Figuring the electrical power used by an appliance begins with an understanding of the relationship between amps, watts and volts — the three key means of measuring electricity. A relationship principle known as Ohm's law states that amperage (A) x volts (V) = watts (W). Using this simple relationship principle, you can calculate the available wattage of any given circuit size:

15-amp, 120-volt circuit: 15 amps x 120 volts = 1,800 watts

20-amp, 120-volt circuit: 20 amps x 120 volts = 2,400 watts

For example, think of a simple hair dryer rated at 1,500 watts running on a 120-volt, 20-amp bathroom branch circuit. Using the W ÷ V = A variation of Ohm's law, you can calculate that 1,500 watts ÷ 120 volts = 12.5 amps.
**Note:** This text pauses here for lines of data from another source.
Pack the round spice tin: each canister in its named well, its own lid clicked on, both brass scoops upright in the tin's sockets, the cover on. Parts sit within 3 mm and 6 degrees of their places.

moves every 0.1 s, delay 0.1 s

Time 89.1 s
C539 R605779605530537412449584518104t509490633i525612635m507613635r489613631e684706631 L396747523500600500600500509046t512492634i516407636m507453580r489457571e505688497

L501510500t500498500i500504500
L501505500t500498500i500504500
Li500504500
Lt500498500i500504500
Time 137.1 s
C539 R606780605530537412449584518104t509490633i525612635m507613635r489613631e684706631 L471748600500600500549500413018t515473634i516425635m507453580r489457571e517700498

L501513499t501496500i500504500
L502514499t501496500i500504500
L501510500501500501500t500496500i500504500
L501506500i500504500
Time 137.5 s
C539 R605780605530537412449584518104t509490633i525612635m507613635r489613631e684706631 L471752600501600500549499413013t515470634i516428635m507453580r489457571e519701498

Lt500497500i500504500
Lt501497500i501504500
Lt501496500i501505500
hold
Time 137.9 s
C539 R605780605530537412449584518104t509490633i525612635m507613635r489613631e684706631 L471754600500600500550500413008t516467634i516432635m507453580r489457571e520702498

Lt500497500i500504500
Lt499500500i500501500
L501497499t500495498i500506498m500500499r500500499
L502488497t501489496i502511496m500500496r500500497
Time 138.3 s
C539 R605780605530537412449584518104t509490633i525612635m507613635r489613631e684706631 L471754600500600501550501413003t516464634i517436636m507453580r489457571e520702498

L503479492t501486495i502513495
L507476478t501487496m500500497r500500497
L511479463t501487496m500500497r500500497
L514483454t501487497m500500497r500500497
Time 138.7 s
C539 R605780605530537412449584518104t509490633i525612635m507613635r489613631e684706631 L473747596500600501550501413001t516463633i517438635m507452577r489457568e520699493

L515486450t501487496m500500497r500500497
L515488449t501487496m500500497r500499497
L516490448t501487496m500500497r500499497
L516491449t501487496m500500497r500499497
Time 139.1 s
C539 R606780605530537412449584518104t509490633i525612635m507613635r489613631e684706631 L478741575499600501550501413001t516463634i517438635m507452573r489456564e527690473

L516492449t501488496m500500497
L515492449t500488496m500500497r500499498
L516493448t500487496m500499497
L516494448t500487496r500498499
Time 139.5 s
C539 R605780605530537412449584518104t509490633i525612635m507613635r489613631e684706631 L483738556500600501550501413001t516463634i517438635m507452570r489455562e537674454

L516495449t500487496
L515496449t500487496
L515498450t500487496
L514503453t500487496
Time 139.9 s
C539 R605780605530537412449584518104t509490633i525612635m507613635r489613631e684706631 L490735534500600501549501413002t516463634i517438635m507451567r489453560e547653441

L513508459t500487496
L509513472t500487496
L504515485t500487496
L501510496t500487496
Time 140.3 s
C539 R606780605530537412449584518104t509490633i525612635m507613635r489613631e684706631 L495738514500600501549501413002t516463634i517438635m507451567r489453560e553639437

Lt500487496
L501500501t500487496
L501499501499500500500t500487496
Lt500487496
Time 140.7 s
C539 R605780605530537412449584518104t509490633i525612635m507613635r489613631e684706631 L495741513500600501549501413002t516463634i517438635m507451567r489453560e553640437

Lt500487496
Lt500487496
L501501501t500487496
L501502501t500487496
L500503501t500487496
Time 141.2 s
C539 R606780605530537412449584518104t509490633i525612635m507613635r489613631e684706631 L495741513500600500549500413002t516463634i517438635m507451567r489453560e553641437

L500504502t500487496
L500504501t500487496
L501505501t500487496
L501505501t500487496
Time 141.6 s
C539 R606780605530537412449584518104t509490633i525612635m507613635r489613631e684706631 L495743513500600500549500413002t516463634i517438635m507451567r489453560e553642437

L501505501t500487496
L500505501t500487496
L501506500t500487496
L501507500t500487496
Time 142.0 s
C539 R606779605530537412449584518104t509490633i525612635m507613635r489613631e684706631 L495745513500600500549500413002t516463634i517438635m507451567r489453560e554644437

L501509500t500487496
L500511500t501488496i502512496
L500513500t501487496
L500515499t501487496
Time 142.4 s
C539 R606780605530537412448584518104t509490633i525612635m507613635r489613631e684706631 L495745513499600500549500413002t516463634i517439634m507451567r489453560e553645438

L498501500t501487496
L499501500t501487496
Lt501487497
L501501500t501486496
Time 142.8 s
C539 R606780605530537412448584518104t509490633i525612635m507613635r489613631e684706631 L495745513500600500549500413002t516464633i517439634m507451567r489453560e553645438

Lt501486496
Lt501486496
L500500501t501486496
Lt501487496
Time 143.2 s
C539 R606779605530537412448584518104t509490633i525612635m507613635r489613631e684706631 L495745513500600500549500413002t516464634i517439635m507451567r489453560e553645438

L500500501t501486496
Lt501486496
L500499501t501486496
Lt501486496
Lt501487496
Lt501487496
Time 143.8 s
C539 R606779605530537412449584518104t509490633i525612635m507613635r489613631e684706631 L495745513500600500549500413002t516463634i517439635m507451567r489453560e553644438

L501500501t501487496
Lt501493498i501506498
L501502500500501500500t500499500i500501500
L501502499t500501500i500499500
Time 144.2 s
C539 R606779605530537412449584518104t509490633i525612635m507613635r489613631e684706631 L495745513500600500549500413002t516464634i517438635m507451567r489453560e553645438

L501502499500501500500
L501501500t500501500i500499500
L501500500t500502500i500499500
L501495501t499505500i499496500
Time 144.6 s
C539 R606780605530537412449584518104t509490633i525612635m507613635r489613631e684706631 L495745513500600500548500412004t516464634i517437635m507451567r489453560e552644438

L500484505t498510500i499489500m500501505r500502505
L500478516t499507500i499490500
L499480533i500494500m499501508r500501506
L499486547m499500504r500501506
Your hair dryer running at maximum heat can draw 12.5 amps of power. Consideration should be given to the remaining power (900 watts or 7.5 amps) on that 20-amp circuit to avoid overloading the total capacity of 2,400 watts. Beware of adding a power strip to an existing outlet. This adds additional outlets but does not add amperage to the circuit.

The house wiring diagram below illustrates a section of a house or apartment with several rooms and circuits. Let’s use a sample bathroom with a vent fan that draws 120 watts of power, a light fixture that has three 60-watt bulbs (180 watts total), and an electrical outlet where that 1,500-watt hair dryer is plugged. The load on that circuit could reach 1,800 watts, as all of these could easily be drawing power at the same time on the 20-amp circuit (providing 2,400 watts). A circuit overload could occur if you plugged in an additional appliance such as a small space heater drawing 750 watts of power. The total power demand would be 2,550 watts, exceeding the 2,400 watts available and causing the circuit breaker to interrupt (trip) the circuit.

Overloading electrical circuits can happen easily and be the cause of a residential fire. Help prevent circuit overloads by knowing the power capabilities of your house. Know the total power consumption of your devices and limit the amount of power demand you place on each circuit. Never exceed the capacity of your circuits and be aware of the warning signs of an overloaded circuit. Getting to know the limits of your house’s power will help lower your risk of electrical fires, prevent overloading your electrical system and keep your family and home safe.